Wherever the statutory provision requires service of notice as a condition precedent for filing of suit and prescribed period therefore, it is not only necessary for the Governments or departments or other statutory bodies to send a reply to such a notice but it is further necessary to properly deal with all material points and issues raised in the notice. Government of India and State Governments are the largest litigants in India.
A litigation policy for the State involves settlement of governmental disputes with citizens in sense of conciliation rather than in a fighting mood. Indeed it should be a directive on the part of the State to empower its law officer to take steps to compromise disputes rather than continue them in court. Supreme Court of India had emphasized that Governments must be made accountable by Parliamentary Social audit for wasteful litigate expenditure inflicted on the community by inaction.

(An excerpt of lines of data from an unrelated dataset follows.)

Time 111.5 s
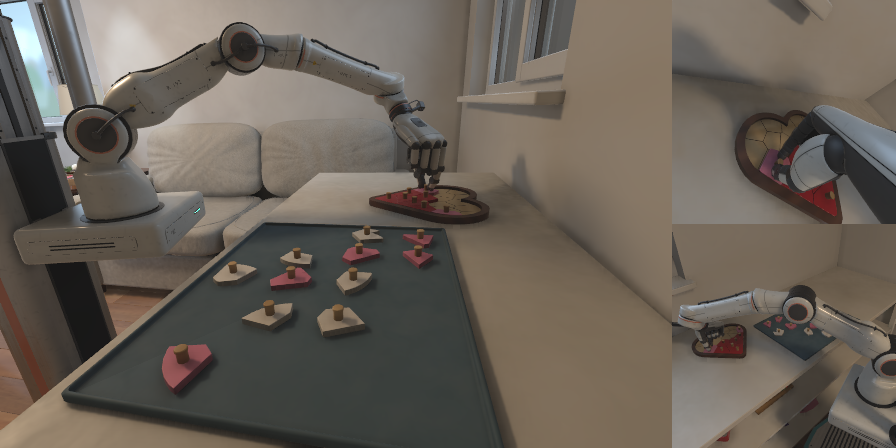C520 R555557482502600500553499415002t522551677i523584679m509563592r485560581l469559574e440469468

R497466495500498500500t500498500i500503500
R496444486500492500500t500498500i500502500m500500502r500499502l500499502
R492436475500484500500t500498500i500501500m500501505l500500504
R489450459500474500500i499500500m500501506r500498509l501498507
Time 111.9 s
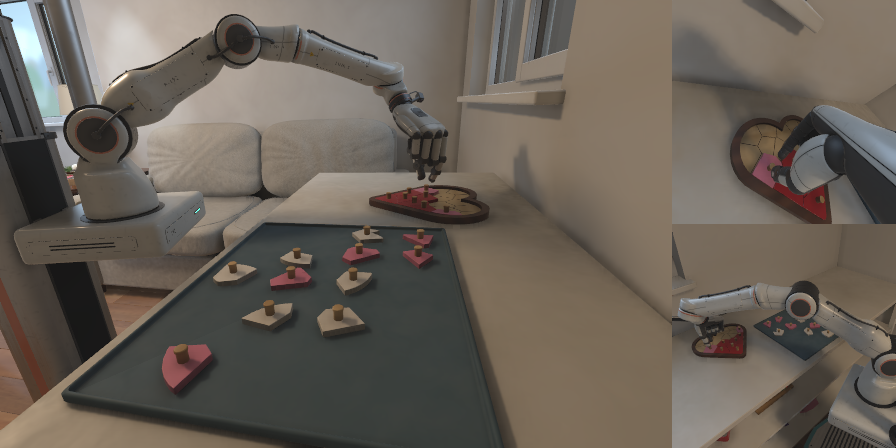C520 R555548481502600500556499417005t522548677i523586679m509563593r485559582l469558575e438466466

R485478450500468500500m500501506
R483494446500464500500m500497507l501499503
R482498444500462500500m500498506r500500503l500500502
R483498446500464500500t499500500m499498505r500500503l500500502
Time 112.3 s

The Government, government departments or statutory authorities are defendants in a large number of suits pending in various courts in the country. But in a large number of cases either the notice neither is replied to or in the few cases where a reply is sent, it is generally vague and evasive. The result is that the object underlying Section 80 CPC and similar provisions gets defeated. It not only gives rise to avoidable litigation but also results in heavy expenses and costs to the exchequer as well. A proper reply can result in reduction of litigation between the State and citizens.
Having regard to the existing state of affairs the Supreme Court of India has directed that all Government, Central or State or other authorities concerned, whenever any statute requires service of notice as a condition precedent for filing of suit or other proceedings against it, to nominate, within a period of three months, an officer who shall be made to ensure that replies to notices under Section 80 or similar provisions are sent within the period stipulated in a particular legislation. The replies shall be sent after due application of mind. This direction of Supreme Court shall put the Government authorities in a conciliation mode and promote early settlement of disputes.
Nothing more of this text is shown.